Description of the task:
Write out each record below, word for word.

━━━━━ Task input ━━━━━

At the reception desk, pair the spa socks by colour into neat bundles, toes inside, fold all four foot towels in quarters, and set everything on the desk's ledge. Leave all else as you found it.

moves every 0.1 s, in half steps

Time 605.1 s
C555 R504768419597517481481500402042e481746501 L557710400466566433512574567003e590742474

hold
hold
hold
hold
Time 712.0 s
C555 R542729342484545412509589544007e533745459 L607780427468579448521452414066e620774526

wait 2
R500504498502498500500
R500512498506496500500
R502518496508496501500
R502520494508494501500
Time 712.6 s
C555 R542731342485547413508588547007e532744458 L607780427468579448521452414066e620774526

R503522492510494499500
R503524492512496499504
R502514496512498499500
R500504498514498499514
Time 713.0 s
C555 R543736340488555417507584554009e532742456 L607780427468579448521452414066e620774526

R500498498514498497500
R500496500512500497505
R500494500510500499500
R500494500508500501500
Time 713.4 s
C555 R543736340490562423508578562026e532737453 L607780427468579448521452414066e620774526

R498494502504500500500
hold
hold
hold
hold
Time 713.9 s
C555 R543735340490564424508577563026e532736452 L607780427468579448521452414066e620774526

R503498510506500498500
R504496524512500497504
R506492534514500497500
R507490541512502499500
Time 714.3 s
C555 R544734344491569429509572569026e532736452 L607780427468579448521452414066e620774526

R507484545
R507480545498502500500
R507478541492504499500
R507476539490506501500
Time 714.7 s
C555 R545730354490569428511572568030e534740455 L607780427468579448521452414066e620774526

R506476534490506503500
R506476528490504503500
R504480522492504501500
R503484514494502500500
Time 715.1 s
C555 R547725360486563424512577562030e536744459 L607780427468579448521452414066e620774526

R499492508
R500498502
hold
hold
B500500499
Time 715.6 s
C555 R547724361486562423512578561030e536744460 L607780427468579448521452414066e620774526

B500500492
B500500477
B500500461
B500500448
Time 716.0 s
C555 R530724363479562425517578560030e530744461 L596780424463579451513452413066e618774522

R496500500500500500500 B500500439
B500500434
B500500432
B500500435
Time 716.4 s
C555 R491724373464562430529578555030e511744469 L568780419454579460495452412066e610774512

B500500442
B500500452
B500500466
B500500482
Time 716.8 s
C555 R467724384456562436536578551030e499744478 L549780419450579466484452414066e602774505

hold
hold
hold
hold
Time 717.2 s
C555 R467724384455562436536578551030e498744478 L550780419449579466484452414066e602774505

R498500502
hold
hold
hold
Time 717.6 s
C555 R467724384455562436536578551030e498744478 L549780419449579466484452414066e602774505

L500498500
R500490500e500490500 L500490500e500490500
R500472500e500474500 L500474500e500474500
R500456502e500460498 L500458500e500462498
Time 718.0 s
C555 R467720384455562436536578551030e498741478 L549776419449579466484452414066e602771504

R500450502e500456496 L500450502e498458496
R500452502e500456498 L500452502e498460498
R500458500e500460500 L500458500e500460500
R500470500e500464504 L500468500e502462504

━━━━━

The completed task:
At the reception desk, pair the spa socks by colour into neat bundles, toes inside, fold all four foot towels in quarters, and set everything on the desk's ledge. Leave all else as you found it.

moves every 0.1 s, in half steps

Time 605.1 s
C555 R504768419597517481481500402042e481746501 L557710400466566433512574567003e590742474

hold
hold
hold
hold
Time 712.0 s
C555 R542729342484545412509589544007e533745459 L607780427468579448521452414066e620774526

wait 2
R500504498502498500500
R500512498506496500500
R502518496508496501500
R502520494508494501500
Time 712.6 s
C555 R542731342485547413508588547007e532744458 L607780427468579448521452414066e620774526

R503522492510494499500
R503524492512496499504
R502514496512498499500
R500504498514498499514
Time 713.0 s
C555 R543736340488555417507584554009e532742456 L607780427468579448521452414066e620774526

R500498498514498497500
R500496500512500497505
R500494500510500499500
R500494500508500501500
Time 713.4 s
C555 R543736340490562423508578562026e532737453 L607780427468579448521452414066e620774526

R498494502504500500500
hold
hold
hold
hold
Time 713.9 s
C555 R543735340490564424508577563026e532736452 L607780427468579448521452414066e620774526

R503498510506500498500
R504496524512500497504
R506492534514500497500
R507490541512502499500
Time 714.3 s
C555 R544734344491569429509572569026e532736452 L607780427468579448521452414066e620774526

R507484545
R507480545498502500500
R507478541492504499500
R507476539490506501500
Time 714.7 s
C555 R545730354490569428511572568030e534740455 L607780427468579448521452414066e620774526

R506476534490506503500
R506476528490504503500
R504480522492504501500
R503484514494502500500
Time 715.1 s
C555 R547725360486563424512577562030e536744459 L607780427468579448521452414066e620774526

R499492508
R500498502
hold
hold
B500500499
Time 715.6 s
C555 R547724361486562423512578561030e536744460 L607780427468579448521452414066e620774526

B500500492
B500500477
B500500461
B500500448
Time 716.0 s
C555 R530724363479562425517578560030e530744461 L596780424463579451513452413066e618774522

R496500500500500500500 B500500439
B500500434
B500500432
B500500435
Time 716.4 s
C555 R491724373464562430529578555030e511744469 L568780419454579460495452412066e610774512

B500500442
B500500452
B500500466
B500500482
Time 716.8 s
C555 R467724384456562436536578551030e499744478 L549780419450579466484452414066e602774505

hold
hold
hold
hold
Time 717.2 s
C555 R467724384455562436536578551030e498744478 L550780419449579466484452414066e602774505

R498500502
hold
hold
hold
Time 717.6 s
C555 R467724384455562436536578551030e498744478 L549780419449579466484452414066e602774505

L500498500
R500490500e500490500 L500490500e500490500
R500472500e500474500 L500474500e500474500
R500456502e500460498 L500458500e500462498
Time 718.0 s
C555 R467720384455562436536578551030e498741478 L549776419449579466484452414066e602771504

R500450502e500456496 L500450502e498458496
R500452502e500456498 L500452502e498460498
R500458500e500460500 L500458500e500460500
R500470500e500464504 L500468500e502462504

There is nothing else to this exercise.